Code you wrote yourself, especially generic libraries will always be useful for you as long as you use it on a periodic basis. I have some C++ code I wrote back when I was 13 in my first courses in college which is part of my current startup codebase.

The question is would these tools be useful for someone else? Would these utilities make other programmers more productive? Would someone pay you to buy your code? (except for its didactic/historic/collector value)

I see "On LISP" goes for about 200$ on Amazon despite the fact that you published it as a free pdf.


Yes. The ones I still use are now part of Arc.


Touché


I think at least one part of the author's argument bears examining: the author says, "The cold reality that software companies try to ignore is that ANY major piece of software needs to be rewritten from the ground up eventually." He makes a good case for it, yet Joel Spolsky has this to say:

"... the single worst strategic mistake that any software company can make:

They decided to rewrite the code from scratch." ... "There's a subtle reason that programmers always want to throw away the code and start over. The reason is that they think the old code is a mess. And here is the interesting observation: they are probably wrong."

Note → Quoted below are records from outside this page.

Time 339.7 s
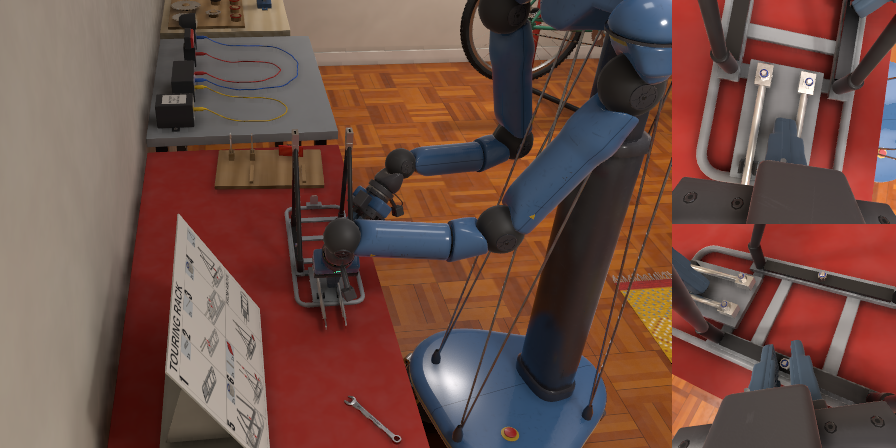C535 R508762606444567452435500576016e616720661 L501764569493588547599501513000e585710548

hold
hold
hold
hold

Link: http://www.joelonsoftware.com/articles/fog0000000069.html

How do you square the two observations? I think that since you can't reasonably go down both roads with the same project at the same time, one doesn't really compare the results of one option to the real results of the other, but rather to the imagined result we would have gotten if we taken the other road.

In short, neither rewriting nor endlessly patching is going to produce results as good as we think we ought to have; both would be a major pain in the butt. The devils always lie in the details, details you won't hit until you try one or the other. I'm inclined to think Spolsky is closer to the truth, but I'm suggesting it's not as clear cut as either position would have you believe.

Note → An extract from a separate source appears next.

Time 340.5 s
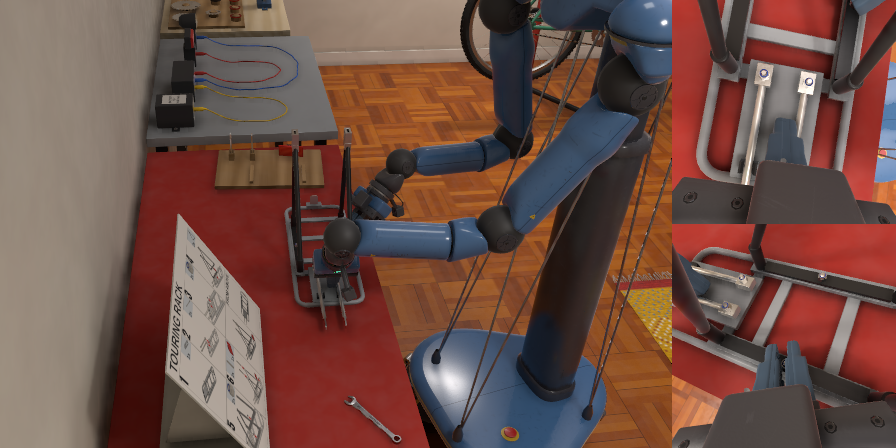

The other point of the O'Reilly article, however, is spot on: "most companies let the value walk out the door (either through layoffs or attrition)"

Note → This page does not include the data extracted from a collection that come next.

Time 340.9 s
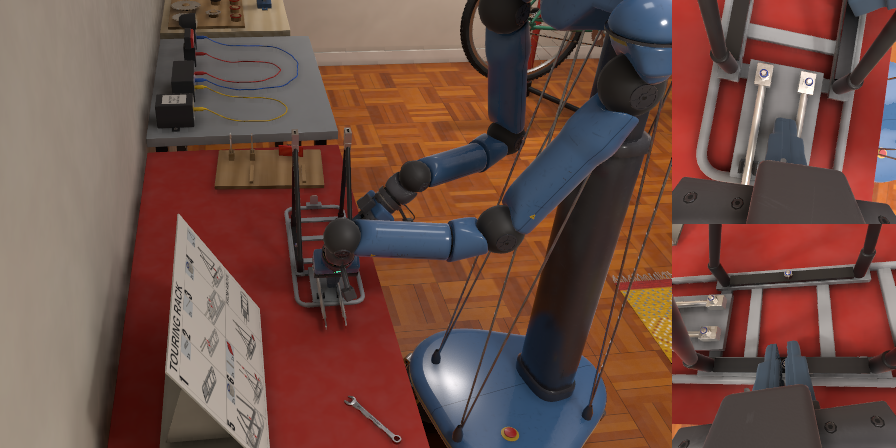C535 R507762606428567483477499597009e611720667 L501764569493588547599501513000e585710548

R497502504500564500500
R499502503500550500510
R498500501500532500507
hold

"most companies let the value walk out the door"

That's why I (usually) like the "rewrite" option. I can't think of a better way to learn what the program does than by rewriting it and getting it to work.

As I've told many clients before, "It doesn't matter how soon we start, just how soon we finish." Sometimes, rewriting gets you to the finish line sooner.


Joel's thesis is that crufty old code has bug fixes in it that will be inadvertently unfixed in a rewrite. He concedes the point that rewriting is much faster than heavy refactoring.

Experience says Joel is wrong. The old code is a mess because people got lazy or weren't quite sure what direction they were going, not because it accumulated value as bugs were fixed. This other guy is right. If the experts on the current code think it's faster to rewrite than go through a todo list on the current code, they're probably correct.

I think you can likely make the decision by empirical means. How many moving parts and roughly how much code can be removed in a rewrite?


He's got a point, but Peter Naur said it better in Programming as Theory Building.

http://www.zafar.se/bkz/Articles/NaurProgrammingTheory


Okay, at first, I thought nice spin! He has a good point!

But then I remmembered Cpan! Okay, so moral is if you document your code create useful libraries you can save a lot of code from turning useless

I can also see, that in most work places expecially in IT departments of non IT organizations many still don't use a single repository for their code or document their code and projects, this is why many code just die when the employee who wrote it leave


Everything is worthless - trivial statements...


OK, maybe I should have been more specific. Somehow that article really annoyed me: "code is only worth 0.83$, because I can code a for loop in 30 seconds". Hm, not very convincing. "Code is worthless once the original programmers are gone" - just a claim, without any statistical backing. Personally I think it is conceivable to actually dig through somebody elses sourcecode and understand it.

I wonder if such articles are just written for "karma whoring", or if they really express a heartfelt concern of the author.